東京, 4月17日, /AJMEDIA/
岸田文雄首相の和歌山市の遊説先で起きた爆発事件で、無職木村隆二容疑者(24)を取り押さえた漁師の男性(54)が16日、同市内で取材に応じた。爆発物が投げ込まれたのを見て、「とっさに押さえに行った。無我夢中で飛び掛かった」と当時の緊迫した状況を振り返った。
男性は岸田首相を一目見ようと、15日朝から現場となった雑賀崎漁港にいた。演説が始まる直前、左前方にいた木村容疑者が黒っぽい物を投げ込んだ姿を目撃し、「あれ」と不審に思った。さらに手元で何かをする動きに気付き、とっさにヘッドロックのようにして同容疑者の頭部を押さえ込んだ。同容疑者は抵抗せず、言葉も発しなかったという。
程なくして、集まってきた警察官らが木村容疑者を拘束したため、男性は取り押さえるのをやめた。その後、背後で「ドーン」と爆発音がした。「万が一(取り押さえていた時に)爆発していたら、けがなり命が危ないことになっていたのでは」と語った。
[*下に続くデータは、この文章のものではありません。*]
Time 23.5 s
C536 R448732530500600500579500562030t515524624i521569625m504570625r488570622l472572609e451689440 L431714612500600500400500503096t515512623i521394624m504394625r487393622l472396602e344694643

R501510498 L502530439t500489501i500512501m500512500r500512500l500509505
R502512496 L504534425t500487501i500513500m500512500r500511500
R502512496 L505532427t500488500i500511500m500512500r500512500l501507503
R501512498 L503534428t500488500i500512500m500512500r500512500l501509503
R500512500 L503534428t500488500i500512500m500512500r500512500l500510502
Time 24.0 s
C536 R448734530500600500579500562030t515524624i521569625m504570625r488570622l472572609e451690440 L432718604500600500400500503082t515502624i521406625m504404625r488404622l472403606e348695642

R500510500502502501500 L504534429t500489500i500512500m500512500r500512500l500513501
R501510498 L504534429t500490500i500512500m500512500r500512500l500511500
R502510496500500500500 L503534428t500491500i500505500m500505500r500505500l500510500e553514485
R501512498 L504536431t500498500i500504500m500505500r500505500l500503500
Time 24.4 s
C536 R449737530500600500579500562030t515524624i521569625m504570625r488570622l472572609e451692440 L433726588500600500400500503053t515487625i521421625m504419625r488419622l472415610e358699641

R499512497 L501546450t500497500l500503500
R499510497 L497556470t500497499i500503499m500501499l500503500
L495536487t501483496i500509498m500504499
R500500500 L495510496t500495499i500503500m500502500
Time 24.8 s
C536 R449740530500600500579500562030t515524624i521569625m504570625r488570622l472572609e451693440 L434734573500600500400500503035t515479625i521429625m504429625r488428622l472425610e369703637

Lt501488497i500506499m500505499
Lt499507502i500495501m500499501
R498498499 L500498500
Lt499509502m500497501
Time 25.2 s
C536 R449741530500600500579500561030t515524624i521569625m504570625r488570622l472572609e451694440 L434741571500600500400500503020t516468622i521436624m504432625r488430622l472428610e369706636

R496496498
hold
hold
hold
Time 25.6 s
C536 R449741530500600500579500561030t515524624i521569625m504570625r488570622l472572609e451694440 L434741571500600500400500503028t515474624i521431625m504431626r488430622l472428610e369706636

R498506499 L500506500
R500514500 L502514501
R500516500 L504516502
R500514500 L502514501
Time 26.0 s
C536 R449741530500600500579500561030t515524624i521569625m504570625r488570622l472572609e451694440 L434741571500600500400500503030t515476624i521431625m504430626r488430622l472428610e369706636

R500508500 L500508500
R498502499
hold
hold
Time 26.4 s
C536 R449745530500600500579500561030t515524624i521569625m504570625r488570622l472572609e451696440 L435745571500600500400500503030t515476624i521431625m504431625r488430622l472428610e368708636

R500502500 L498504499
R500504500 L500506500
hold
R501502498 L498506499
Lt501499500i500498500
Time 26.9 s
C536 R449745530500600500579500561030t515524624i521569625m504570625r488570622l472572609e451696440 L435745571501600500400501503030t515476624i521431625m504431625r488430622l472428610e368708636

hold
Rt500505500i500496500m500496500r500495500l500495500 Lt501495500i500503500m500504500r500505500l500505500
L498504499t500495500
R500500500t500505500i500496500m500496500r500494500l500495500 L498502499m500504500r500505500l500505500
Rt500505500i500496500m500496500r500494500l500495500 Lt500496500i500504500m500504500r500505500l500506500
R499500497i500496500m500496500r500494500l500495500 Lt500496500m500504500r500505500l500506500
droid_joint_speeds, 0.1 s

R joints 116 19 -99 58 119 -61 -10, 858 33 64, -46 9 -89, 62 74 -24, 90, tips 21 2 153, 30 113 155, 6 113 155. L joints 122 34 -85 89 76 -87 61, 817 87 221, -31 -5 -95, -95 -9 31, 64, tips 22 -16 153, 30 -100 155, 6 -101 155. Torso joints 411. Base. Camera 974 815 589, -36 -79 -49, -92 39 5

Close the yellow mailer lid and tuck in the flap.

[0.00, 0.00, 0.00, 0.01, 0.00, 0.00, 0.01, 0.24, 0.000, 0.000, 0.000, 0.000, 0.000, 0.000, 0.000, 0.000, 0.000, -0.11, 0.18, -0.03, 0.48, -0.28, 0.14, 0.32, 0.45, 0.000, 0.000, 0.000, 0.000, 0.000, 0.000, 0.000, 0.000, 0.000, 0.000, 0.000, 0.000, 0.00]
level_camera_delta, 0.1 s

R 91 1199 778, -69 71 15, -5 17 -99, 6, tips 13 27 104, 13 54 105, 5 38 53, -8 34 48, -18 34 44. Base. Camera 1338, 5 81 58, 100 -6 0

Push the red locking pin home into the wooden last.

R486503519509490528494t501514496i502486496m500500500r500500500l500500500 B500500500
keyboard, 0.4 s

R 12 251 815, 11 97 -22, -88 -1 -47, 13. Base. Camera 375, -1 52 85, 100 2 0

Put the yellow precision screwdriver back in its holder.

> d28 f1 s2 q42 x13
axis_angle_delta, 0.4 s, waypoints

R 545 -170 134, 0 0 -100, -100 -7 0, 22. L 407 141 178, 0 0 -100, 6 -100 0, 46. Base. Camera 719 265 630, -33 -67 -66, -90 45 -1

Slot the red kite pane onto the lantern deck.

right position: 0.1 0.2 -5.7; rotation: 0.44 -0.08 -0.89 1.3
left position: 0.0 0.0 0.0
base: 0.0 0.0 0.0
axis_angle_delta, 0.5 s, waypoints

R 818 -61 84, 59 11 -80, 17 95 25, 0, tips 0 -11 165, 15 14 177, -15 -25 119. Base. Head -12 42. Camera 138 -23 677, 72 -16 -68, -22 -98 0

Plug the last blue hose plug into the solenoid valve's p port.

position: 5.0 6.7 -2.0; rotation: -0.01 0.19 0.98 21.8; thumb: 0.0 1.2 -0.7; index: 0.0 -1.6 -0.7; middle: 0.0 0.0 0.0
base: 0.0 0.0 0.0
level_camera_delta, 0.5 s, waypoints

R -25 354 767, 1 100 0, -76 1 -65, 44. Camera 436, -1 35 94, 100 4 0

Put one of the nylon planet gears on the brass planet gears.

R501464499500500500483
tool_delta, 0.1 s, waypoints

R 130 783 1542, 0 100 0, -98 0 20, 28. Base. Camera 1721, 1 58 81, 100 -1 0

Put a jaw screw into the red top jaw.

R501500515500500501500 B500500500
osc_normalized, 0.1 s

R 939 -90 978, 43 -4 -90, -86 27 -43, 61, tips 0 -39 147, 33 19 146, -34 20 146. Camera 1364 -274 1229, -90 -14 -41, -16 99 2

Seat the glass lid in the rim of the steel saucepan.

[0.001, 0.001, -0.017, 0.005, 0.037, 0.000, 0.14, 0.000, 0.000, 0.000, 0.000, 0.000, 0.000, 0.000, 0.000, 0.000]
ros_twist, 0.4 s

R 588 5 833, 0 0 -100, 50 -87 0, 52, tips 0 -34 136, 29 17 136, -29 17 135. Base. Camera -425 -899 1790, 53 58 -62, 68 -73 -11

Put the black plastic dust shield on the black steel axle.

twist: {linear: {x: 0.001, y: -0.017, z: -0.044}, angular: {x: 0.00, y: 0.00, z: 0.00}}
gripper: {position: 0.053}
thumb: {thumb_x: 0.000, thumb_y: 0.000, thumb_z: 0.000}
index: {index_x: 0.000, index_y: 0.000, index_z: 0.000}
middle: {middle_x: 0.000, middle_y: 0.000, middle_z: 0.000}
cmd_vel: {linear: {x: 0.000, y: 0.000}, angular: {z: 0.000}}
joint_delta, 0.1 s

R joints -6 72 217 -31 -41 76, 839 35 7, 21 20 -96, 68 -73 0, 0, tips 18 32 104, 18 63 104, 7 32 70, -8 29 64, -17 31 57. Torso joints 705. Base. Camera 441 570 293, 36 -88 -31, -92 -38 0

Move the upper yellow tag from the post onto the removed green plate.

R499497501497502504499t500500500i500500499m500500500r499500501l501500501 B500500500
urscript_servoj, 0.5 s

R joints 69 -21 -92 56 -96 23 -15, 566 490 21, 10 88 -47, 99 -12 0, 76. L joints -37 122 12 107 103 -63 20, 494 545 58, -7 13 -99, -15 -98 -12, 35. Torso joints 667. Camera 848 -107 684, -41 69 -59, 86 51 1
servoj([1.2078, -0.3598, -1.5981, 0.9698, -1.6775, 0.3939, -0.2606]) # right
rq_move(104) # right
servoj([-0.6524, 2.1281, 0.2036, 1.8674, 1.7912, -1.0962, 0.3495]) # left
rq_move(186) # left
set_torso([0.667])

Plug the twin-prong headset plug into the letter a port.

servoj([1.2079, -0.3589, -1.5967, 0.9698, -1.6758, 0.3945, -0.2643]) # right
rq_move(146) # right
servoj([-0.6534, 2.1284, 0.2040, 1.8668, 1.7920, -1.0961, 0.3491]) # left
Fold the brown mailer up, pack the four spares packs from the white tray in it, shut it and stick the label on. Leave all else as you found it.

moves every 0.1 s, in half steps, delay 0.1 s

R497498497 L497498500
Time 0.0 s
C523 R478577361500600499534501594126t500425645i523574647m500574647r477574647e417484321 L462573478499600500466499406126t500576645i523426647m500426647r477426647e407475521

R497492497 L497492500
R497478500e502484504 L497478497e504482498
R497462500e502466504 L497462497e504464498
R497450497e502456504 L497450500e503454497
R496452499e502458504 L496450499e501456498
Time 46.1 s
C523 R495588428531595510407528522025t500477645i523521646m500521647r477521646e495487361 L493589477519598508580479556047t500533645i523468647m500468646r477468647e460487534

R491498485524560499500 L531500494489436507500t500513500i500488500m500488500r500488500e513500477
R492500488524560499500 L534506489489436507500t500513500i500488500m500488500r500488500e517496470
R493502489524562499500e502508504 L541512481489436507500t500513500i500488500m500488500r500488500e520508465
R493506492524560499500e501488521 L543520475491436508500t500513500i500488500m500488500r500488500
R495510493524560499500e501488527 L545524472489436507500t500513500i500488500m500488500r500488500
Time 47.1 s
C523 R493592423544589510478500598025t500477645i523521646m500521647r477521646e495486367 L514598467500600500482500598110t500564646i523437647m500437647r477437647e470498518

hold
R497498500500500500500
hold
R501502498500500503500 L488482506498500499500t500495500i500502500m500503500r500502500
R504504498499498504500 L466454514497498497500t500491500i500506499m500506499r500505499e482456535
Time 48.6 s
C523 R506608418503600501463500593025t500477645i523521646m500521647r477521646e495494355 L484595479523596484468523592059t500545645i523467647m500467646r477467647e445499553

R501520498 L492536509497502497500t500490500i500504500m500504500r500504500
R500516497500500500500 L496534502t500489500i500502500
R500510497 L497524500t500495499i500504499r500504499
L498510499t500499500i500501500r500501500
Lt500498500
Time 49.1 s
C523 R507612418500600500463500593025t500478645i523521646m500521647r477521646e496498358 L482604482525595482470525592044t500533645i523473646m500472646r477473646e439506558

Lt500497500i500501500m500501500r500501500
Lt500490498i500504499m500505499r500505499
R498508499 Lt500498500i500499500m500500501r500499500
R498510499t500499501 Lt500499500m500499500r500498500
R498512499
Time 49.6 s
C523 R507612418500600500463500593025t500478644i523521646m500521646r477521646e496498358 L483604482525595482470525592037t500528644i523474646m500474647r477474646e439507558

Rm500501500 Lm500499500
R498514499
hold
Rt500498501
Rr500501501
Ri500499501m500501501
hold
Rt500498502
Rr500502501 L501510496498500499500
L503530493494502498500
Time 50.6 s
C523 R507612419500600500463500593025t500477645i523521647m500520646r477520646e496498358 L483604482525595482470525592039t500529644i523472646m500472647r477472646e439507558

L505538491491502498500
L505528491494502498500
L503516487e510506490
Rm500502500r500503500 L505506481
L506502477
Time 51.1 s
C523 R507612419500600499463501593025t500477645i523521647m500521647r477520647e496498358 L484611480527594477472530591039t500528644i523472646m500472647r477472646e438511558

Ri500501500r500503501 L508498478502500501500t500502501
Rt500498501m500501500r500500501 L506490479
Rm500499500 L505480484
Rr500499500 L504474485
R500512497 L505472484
男性は小学生の時、柔道の経験があった。安倍晋三元首相銃撃事件にも触れ、「漁師仲間でそういうことがなければいいのになと冗談で言っていたら、こういうことがあって怖い思いはある」と述べた。岸田首相からは15日夕、電話があり「きょうのことは本当にありがとうございました」と謝意を伝えられたという。
また、男性と共に木村容疑者を押さえ込んだ漁師の寺井政見さん(67)も取材に応じ、「瞬間的に体が動いた」と話した。取り押さえた時に地面に落ちた銀色の筒状の物を拾おうとしたところ、警察官から「そこに置いておいて」と指示を受けたという。
寺井さんは危険と隣り合わせである漁師について、「船の底が破れると沈むような仕事をしている。だからこそ近くにいる人が助けに行くというしきたりがある」と語った。